Now let’s consider the case of a TPS expert coming in and analyzing the batch-and-queue operation . The expert would immediately observe that there is no flow and that there is a great deal of waste. The first task of the TPS expert might be to improve the flow and eliminate most of the inventory that is getting in the way of tying together operations. The squares are kanban squares: as long as there is a piece in the square, stop building. The expert would want the flexibility of staffing the cell with one, two, or three people, depending on the demand, so eventually all team members will need to learn every job and rotate. To reduce the number of people in the cell and have each person doing multiple jobs, the expert must get rid of the cushy chair.

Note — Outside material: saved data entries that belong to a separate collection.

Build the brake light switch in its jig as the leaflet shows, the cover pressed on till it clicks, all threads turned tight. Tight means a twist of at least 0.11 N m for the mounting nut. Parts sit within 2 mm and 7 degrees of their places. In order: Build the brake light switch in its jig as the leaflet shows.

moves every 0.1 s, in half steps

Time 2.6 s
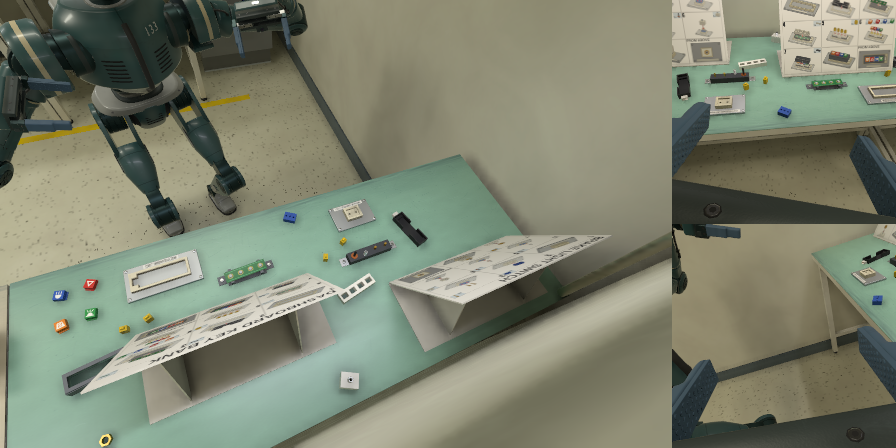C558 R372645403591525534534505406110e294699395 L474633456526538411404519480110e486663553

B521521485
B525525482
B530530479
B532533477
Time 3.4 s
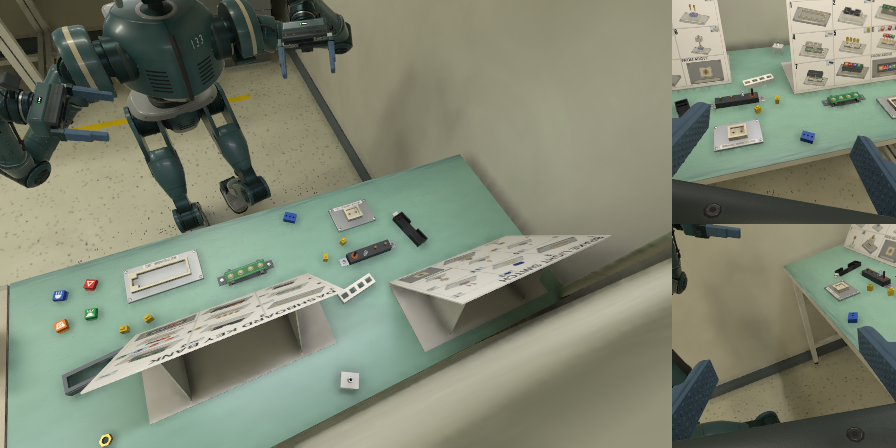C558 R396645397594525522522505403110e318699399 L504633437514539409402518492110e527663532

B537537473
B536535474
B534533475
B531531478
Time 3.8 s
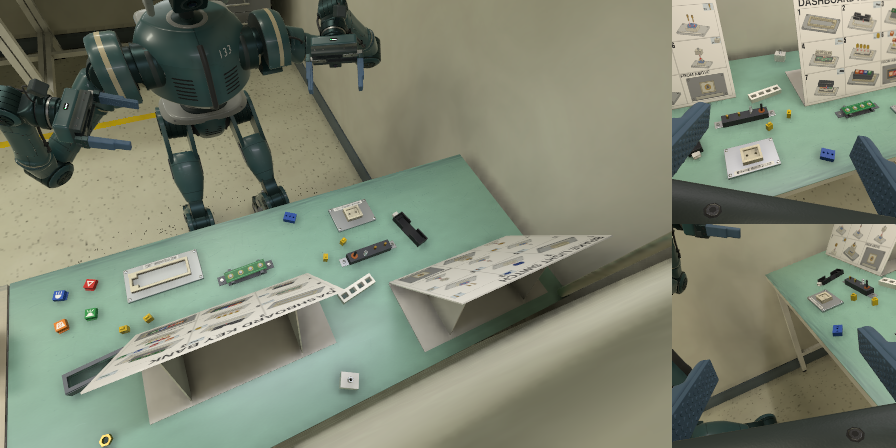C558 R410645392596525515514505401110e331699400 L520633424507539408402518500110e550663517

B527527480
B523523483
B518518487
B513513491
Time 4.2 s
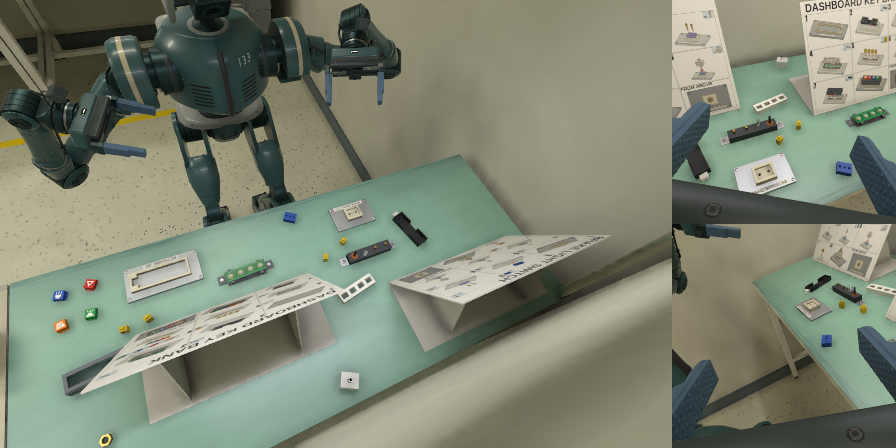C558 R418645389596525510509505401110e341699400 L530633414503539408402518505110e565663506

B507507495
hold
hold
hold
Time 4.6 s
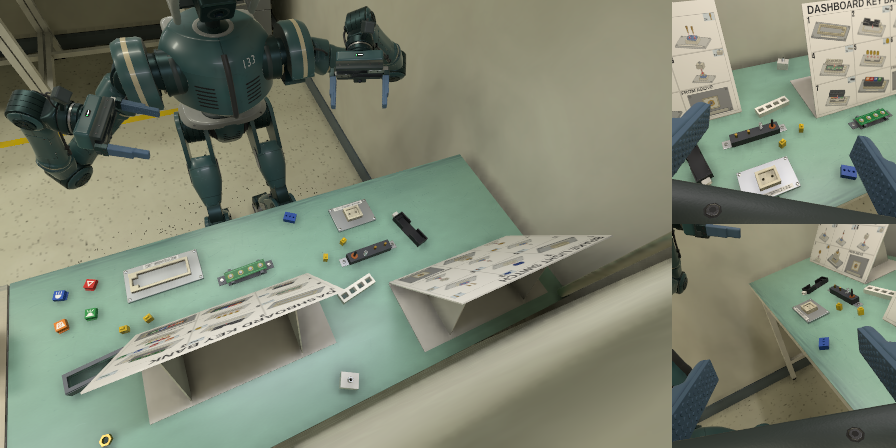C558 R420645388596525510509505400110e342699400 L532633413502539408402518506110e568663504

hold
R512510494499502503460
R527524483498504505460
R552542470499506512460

You can’t have workers stopping and sitting in the chair. What you need is a team creating value for customers, doing only what needs to be done. We can see the “dissatisfaction” stage coming up fast and furious from that worker who lost the chair. In addition, there may be more dissatisfaction when the new flow reveals that the work can be done using two workers, not three.

In fact, the very stages described by Blanchard apply nicely to the process of implementing TPS and work teams, as the Toyota service parts management team had learned, though the process takes years and not minutes. When the service parts operation was set up, apart from a small group of leaders who had experience with TPS, the concepts were all new to the recently hired associates. In stage 1, the leadership group explained the vision, orienting team members, and did various simulations, which were fun. Morale was high. The team members got some awareness training in TPS, but could not really understand it. At this point, the leadership group had to be very directive.

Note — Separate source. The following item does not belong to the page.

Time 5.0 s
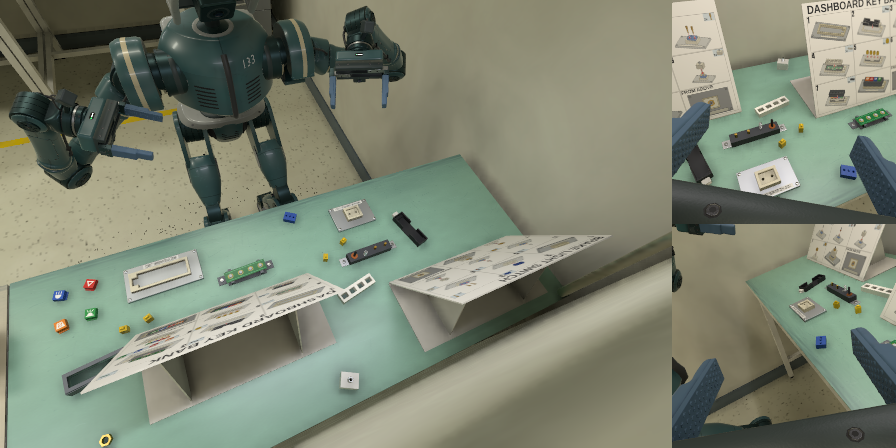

As the team slowly ramped up production under management’s direction, there were natural problems and setbacks. Stage 2 kicked in and morale went down a bit. The team needed a lot of social support from the group leaders, along with continued direction. However, unlike Blanchard’s model, the group leaders could not focus only on social support and stop being directive, especially since they were still removing waste and making jobs more interdependent. So a combination of directiveness and social support was still needed while associates removed waste and contributed new ideas to improve the technical process.

After three years, the group leaders finally felt the associates had matured to the point that, in some home positions, they could assign some associates to team leader roles and move the group toward being more self-directed. They were in Blanchard’s stage 3. The move toward stage 4 is continuing to evolve over years.

The way I see it, the difference between the one-minute version of situational leadership and the Toyota version is the difference between holding meetings with action items and actually working as a team in a tightly coordinated, complex work system. The individuals in the coordinated system are executing standard operating procedures and there is a need for tight synchronization across associates to get the job done right. This type of team building does not happen in a conference room across a few well-facilitated meetings.